We also used it recently to stretch the meaning of “10 per person” to “10 per transaction” thanks to a cashier who was willing to humor us. But that is a story for another post…
Incidentally, you may be wondering what the big deal is — one month of insurance can be inconvenient but not a huge deal for most. It’s not really a big deal for medications. They’re under $100 a month, which would be annoying but certainly possible for us to afford.
But with Tim’s severe eczema, no insurance quickly spirals into major problems:
If Tim had been uninsured for a month, that would mean no light therapy. Each two-minute session costs nearly $200, three times a week. Our backup plan was lots of outside walks, but the main problem is that it’s cold out, so not much skin would get direct sunlight.
Without the light therapy, his skin would rash up more easily. (Although people think of eczema as a rashy skin thing, it’s actually called “the itch that rashes.” Just because there’s no rash, doesn’t mean there’s no itch. The itch is constant.) When it rashes up more easily, it’s easier for MRSA to hide out. And also the rash breaks open more easily than regular skin, leading to more staph infection, MRSA or not.
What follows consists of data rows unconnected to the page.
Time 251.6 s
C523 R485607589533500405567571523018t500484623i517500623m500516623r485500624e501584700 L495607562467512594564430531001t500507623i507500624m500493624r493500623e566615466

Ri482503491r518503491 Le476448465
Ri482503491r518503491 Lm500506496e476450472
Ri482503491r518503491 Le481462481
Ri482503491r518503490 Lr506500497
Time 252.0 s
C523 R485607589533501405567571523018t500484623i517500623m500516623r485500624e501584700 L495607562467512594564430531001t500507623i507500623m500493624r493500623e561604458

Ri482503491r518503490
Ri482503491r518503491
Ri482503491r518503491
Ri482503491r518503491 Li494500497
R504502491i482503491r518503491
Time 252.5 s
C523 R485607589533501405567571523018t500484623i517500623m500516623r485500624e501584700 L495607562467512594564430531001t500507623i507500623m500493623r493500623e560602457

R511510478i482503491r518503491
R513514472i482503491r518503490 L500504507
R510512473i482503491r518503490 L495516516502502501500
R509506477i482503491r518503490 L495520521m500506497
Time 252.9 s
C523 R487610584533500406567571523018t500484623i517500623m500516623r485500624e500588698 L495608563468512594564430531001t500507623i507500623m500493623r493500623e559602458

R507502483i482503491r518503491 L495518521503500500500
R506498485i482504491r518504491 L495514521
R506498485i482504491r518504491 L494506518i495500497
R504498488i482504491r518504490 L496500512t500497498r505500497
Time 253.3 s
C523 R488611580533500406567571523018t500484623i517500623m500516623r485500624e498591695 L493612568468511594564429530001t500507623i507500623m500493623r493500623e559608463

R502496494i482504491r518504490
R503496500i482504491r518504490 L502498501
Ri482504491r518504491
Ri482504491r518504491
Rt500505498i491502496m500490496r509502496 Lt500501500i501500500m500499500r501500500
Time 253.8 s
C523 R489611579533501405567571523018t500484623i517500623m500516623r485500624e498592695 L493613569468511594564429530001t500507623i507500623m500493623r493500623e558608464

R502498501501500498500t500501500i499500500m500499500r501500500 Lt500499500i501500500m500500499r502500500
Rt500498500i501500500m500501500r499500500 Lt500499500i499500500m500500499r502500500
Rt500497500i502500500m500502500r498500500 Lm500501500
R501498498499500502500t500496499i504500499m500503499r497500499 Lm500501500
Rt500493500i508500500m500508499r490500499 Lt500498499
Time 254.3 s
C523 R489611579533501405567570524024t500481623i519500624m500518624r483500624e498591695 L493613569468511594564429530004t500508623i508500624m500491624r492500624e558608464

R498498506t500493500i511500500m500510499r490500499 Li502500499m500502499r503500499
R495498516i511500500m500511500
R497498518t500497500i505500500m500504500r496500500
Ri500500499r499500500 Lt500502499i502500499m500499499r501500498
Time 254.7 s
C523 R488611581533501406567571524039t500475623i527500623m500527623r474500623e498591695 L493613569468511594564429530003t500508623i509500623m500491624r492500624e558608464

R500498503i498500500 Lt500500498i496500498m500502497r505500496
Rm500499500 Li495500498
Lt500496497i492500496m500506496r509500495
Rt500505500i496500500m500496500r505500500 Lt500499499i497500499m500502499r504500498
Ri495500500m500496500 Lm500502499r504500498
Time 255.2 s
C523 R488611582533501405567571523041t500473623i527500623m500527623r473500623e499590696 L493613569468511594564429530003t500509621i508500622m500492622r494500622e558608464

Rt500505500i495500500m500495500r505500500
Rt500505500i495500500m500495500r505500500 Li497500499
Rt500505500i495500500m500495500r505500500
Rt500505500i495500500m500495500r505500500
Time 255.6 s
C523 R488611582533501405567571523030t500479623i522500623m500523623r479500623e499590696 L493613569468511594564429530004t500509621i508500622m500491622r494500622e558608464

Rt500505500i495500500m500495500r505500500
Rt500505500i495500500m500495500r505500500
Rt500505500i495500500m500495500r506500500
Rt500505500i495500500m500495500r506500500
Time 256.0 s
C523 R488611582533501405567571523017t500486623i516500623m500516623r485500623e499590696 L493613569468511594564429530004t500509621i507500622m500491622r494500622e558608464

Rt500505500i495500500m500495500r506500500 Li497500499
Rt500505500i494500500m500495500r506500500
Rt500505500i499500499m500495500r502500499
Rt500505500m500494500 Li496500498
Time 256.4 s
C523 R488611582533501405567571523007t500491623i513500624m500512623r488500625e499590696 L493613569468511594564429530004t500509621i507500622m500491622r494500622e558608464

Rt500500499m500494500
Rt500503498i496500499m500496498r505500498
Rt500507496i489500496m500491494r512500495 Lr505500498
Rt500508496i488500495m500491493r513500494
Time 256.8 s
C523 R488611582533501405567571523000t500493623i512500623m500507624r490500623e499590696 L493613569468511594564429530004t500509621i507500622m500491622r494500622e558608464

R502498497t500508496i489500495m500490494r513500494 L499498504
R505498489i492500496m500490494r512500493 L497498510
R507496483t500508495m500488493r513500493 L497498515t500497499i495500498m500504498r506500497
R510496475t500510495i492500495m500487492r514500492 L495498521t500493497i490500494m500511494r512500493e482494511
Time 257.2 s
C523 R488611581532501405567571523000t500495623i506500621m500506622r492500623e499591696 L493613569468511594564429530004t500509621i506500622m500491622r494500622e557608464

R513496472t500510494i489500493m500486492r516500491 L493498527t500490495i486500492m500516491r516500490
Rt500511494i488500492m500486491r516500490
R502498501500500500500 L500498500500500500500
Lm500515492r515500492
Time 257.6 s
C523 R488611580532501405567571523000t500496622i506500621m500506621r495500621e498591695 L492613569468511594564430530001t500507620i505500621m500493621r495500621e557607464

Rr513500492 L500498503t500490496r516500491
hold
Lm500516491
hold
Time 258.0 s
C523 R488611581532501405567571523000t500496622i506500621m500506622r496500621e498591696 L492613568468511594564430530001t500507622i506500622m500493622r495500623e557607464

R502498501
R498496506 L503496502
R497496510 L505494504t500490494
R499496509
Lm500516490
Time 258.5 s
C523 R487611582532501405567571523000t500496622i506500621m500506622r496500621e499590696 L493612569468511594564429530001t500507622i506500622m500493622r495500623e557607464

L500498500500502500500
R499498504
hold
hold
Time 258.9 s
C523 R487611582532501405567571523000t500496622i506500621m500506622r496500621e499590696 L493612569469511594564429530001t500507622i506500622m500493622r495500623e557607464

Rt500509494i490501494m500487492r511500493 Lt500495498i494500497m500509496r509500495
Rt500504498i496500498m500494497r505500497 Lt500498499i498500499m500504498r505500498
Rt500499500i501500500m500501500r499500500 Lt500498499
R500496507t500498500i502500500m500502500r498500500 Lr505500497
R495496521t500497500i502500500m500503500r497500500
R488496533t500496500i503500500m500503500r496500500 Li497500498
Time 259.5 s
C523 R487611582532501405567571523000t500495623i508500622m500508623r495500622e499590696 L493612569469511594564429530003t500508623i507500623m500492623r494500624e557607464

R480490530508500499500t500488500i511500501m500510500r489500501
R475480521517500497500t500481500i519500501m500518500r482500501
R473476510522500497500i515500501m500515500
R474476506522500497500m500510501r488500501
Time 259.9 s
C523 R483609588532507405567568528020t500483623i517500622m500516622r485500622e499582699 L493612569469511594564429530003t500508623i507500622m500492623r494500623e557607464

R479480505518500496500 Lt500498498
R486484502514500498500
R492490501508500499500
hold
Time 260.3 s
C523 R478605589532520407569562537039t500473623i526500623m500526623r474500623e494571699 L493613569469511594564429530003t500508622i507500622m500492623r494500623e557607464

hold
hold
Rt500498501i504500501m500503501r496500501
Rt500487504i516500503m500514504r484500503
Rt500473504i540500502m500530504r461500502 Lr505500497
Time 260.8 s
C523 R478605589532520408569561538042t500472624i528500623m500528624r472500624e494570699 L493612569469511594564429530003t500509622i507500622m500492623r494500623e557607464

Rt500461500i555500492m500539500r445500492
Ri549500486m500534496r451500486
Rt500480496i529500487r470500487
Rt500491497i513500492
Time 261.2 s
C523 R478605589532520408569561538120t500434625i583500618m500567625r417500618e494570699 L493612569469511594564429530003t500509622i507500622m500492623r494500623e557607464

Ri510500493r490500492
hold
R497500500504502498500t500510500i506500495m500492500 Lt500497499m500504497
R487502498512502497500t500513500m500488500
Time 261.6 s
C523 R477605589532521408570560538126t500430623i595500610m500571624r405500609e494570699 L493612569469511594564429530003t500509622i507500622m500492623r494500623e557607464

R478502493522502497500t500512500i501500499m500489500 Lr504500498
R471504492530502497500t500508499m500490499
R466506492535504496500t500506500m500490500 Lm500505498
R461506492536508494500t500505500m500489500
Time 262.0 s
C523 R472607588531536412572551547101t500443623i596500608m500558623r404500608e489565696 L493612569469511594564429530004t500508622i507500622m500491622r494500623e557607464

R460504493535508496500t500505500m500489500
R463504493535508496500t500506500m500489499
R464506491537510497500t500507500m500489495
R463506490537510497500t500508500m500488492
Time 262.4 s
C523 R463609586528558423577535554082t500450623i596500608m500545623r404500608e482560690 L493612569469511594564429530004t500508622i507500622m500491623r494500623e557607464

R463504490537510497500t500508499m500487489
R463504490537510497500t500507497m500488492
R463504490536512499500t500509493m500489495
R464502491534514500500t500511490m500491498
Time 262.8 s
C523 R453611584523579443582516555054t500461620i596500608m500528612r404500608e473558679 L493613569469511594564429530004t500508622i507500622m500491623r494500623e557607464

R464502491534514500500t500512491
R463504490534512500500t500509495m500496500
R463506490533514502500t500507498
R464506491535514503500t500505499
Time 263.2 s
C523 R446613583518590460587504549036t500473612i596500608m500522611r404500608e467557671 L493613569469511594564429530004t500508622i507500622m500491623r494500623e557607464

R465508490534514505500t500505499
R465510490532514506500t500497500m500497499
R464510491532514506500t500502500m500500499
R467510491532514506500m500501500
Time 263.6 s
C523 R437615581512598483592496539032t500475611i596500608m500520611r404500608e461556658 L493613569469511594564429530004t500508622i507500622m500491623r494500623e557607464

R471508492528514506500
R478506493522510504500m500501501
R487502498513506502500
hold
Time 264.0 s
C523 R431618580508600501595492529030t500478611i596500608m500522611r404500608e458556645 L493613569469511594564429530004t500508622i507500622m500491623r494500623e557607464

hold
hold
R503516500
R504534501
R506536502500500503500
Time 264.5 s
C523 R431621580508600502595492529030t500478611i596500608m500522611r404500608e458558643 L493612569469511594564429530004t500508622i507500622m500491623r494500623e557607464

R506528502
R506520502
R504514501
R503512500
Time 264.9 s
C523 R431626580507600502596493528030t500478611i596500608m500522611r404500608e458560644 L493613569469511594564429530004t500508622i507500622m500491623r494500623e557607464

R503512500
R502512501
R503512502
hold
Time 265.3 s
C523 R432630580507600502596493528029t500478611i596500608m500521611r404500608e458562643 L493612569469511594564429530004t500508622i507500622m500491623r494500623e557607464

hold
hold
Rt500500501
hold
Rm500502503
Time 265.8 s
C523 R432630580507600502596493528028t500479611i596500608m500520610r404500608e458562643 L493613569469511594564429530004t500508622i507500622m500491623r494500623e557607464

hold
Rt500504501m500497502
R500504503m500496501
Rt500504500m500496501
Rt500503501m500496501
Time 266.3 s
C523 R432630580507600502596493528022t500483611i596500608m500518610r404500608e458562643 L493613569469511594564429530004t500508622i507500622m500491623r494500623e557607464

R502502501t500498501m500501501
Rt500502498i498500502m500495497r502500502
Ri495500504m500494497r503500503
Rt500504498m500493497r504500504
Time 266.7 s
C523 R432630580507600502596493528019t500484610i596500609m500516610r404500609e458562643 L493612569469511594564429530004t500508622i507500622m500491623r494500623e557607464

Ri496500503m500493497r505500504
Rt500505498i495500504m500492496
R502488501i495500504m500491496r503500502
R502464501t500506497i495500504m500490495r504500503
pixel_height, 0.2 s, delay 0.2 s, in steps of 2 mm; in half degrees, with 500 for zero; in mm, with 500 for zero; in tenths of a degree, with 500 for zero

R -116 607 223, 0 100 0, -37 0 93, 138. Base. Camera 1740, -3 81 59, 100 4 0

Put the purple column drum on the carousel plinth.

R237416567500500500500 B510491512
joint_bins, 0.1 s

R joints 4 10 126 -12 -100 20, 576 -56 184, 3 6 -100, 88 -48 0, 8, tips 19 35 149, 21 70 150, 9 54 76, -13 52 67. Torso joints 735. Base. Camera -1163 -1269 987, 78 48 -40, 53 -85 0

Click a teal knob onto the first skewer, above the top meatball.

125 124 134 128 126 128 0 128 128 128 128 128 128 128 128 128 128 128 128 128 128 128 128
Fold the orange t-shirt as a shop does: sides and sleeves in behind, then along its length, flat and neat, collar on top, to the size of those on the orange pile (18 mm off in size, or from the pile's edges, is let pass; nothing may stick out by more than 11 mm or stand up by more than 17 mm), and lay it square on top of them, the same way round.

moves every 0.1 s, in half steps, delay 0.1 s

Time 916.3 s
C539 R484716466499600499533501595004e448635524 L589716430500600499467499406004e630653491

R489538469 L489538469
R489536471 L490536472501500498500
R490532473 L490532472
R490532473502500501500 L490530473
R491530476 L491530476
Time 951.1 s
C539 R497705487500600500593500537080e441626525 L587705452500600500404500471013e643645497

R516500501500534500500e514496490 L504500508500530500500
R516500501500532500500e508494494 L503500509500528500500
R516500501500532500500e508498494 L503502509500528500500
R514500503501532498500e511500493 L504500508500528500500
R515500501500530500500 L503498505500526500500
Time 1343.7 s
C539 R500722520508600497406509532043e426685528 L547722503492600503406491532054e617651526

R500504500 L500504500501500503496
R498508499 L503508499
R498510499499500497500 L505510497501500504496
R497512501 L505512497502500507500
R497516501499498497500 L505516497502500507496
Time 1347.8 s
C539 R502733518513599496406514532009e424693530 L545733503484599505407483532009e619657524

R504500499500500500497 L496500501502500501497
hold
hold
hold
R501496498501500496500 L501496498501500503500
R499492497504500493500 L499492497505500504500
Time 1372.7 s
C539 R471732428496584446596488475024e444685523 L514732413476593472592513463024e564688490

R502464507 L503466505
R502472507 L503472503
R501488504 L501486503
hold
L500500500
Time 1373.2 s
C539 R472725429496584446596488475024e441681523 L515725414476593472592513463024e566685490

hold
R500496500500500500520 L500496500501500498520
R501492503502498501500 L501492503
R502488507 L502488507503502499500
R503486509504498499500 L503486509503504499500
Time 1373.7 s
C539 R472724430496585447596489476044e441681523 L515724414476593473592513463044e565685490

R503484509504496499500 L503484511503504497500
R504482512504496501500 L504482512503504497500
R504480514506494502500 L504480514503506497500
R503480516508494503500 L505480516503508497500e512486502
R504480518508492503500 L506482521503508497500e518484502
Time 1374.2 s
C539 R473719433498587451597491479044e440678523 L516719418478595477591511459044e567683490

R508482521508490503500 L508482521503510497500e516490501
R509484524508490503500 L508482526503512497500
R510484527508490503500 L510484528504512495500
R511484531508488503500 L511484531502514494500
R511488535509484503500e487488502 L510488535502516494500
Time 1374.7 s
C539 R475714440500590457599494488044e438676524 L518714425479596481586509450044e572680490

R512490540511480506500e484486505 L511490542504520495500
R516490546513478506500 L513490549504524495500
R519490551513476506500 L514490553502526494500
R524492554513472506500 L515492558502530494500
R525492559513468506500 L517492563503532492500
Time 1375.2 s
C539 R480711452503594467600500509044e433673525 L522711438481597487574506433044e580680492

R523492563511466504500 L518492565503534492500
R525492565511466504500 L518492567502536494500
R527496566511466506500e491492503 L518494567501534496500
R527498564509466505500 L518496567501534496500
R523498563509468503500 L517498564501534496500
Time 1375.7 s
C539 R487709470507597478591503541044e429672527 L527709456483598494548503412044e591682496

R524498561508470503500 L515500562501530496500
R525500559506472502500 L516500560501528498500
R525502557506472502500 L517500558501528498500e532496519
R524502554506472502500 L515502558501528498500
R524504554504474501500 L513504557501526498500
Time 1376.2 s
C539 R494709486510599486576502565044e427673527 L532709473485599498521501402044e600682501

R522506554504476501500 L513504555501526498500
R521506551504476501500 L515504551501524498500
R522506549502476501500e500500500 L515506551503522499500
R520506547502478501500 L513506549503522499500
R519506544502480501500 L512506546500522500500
That would mean doctor visits, which we couldn’t afford. So, we would have to go to the low-income clinics or, more likely, we’d end up waiting until he couldn’t take it anymore.
Then, we’d end up in Harborview ER (the local go-to place for the uninsured), wait for hours to be seen, only to have a doctor give him the expected meds. Often, this included more steroids, which are just soooo fun. Among other things, they kill your metabolism and can make you antsy, which a person with ADD just doesn’t need.
Then we would have to fill out financial aid information to prove we needed the hospital to cover the cost. After that, we could go home… until it all happened again. Usually about a month later.
And this is how poor people end up in the ER, or even dead, from minor, treatable things.